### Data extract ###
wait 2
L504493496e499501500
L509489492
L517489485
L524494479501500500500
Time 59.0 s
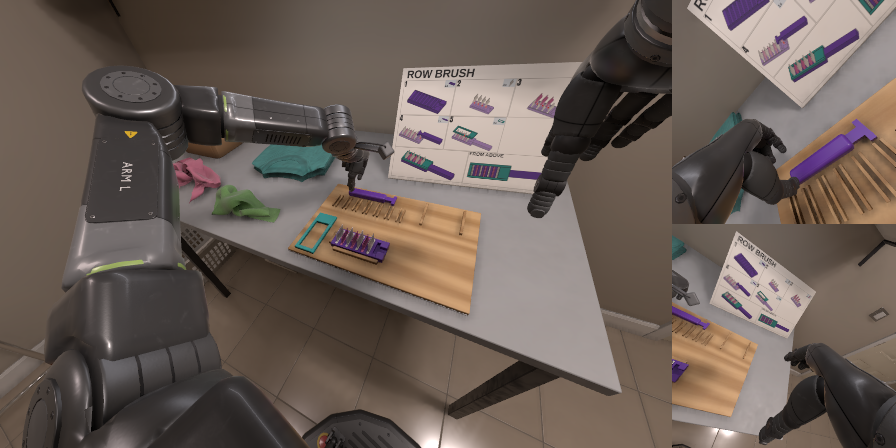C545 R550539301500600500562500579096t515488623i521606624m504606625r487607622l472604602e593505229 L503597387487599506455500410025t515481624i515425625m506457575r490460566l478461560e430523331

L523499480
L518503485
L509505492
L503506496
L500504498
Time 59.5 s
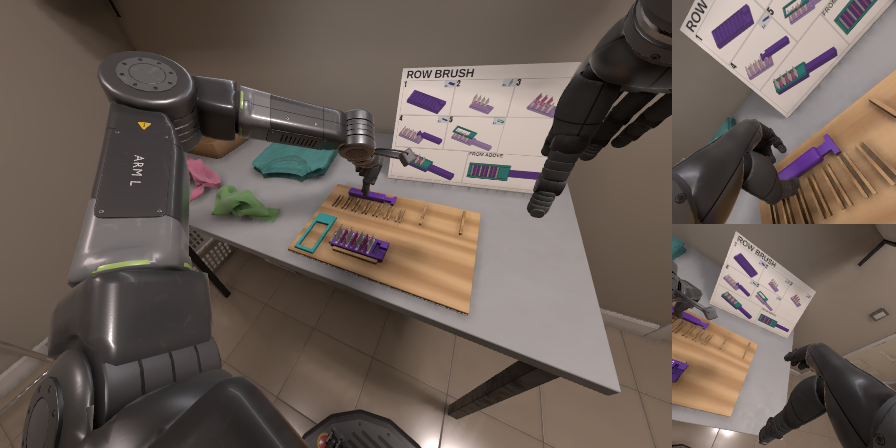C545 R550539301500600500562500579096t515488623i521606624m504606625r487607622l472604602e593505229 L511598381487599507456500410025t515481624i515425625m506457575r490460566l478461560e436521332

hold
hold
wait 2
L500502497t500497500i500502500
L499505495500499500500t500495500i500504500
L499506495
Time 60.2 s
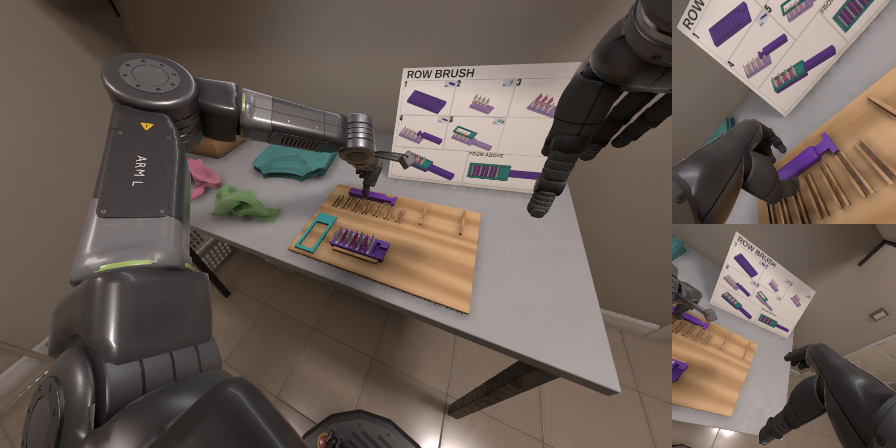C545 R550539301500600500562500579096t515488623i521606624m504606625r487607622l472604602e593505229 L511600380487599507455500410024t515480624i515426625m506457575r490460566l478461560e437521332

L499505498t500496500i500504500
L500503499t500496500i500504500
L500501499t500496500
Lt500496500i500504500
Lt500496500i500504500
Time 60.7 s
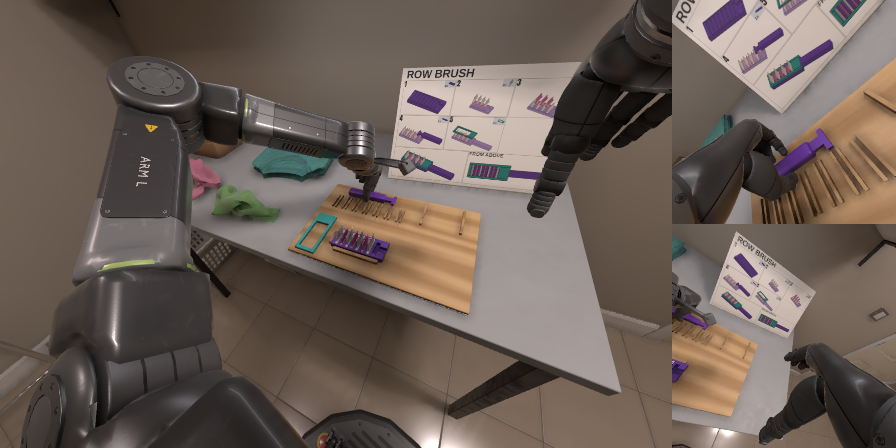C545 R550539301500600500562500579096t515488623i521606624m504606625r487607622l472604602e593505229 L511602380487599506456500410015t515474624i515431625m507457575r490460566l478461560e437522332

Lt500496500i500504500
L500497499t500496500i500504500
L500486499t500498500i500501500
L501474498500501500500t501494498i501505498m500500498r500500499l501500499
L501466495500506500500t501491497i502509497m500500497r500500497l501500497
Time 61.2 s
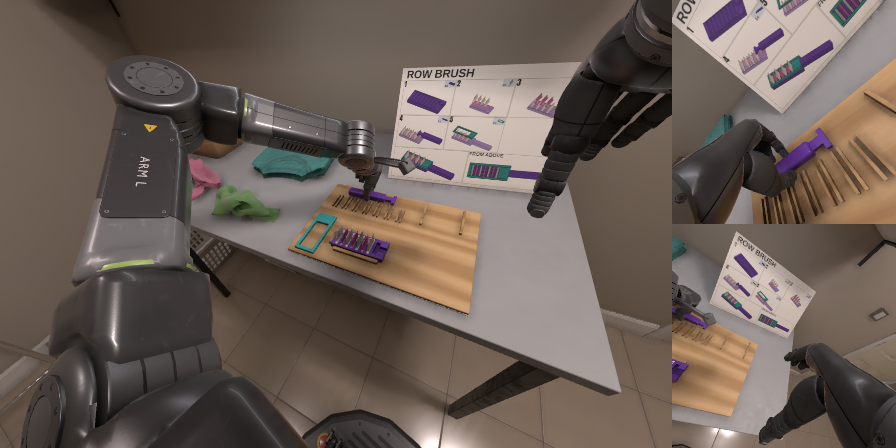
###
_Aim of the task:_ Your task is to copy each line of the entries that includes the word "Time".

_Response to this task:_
Time 59.0 s
Time 59.5 s
Time 60.2 s
Time 60.7 s
Time 61.2 s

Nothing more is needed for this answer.